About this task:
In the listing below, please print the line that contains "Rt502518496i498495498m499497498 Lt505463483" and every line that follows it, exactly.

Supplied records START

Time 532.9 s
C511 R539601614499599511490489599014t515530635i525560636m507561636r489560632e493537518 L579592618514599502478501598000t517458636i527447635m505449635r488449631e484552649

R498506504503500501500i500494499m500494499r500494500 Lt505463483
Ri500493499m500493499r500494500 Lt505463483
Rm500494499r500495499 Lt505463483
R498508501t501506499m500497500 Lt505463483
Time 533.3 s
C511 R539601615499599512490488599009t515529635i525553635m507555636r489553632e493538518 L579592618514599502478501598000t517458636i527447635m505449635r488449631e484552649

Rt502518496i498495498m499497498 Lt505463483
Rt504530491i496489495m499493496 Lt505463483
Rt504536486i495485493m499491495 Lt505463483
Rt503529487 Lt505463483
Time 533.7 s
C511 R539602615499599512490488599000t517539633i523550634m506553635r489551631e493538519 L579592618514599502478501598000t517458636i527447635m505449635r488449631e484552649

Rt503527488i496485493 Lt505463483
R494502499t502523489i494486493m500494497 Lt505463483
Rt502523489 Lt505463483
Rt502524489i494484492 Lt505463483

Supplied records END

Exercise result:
Rt502518496i498495498m499497498 Lt505463483
Rt504530491i496489495m499493496 Lt505463483
Rt504536486i495485493m499491495 Lt505463483
Rt503529487 Lt505463483
Time 533.7 s
C511 R539602615499599512490488599000t517539633i523550634m506553635r489551631e493538519 L579592618514599502478501598000t517458636i527447635m505449635r488449631e484552649

Rt503527488i496485493 Lt505463483
R494502499t502523489i494486493m500494497 Lt505463483
Rt502523489 Lt505463483
Rt502524489i494484492 Lt505463483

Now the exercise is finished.